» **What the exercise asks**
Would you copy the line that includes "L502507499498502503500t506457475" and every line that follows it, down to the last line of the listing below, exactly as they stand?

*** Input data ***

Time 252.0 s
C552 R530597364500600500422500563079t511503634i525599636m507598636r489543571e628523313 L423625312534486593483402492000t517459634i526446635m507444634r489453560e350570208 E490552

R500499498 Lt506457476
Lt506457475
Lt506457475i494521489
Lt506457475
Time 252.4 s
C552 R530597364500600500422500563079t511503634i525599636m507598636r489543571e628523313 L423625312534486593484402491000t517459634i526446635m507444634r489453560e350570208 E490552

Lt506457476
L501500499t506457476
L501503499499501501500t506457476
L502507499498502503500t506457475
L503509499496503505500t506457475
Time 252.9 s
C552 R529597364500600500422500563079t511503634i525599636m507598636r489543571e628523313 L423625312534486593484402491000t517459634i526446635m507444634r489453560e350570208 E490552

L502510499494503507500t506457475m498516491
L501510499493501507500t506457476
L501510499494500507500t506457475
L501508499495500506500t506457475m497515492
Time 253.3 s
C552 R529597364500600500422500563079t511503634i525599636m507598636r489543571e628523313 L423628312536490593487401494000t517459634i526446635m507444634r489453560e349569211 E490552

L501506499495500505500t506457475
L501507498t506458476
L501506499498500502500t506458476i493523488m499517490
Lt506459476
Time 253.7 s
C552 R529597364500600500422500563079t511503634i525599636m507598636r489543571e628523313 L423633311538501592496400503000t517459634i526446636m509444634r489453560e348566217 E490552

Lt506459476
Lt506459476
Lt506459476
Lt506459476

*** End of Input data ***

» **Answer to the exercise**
L502507499498502503500t506457475
L503509499496503505500t506457475
Time 252.9 s
C552 R529597364500600500422500563079t511503634i525599636m507598636r489543571e628523313 L423625312534486593484402491000t517459634i526446635m507444634r489453560e350570208 E490552

L502510499494503507500t506457475m498516491
L501510499493501507500t506457476
L501510499494500507500t506457475
L501508499495500506500t506457475m497515492
Time 253.3 s
C552 R529597364500600500422500563079t511503634i525599636m507598636r489543571e628523313 L423628312536490593487401494000t517459634i526446635m507444634r489453560e349569211 E490552

L501506499495500505500t506457475
L501507498t506458476
L501506499498500502500t506458476i493523488m499517490
Lt506459476
Time 253.7 s
C552 R529597364500600500422500563079t511503634i525599636m507598636r489543571e628523313 L423633311538501592496400503000t517459634i526446636m509444634r489453560e348566217 E490552

Lt506459476
Lt506459476
Lt506459476
Lt506459476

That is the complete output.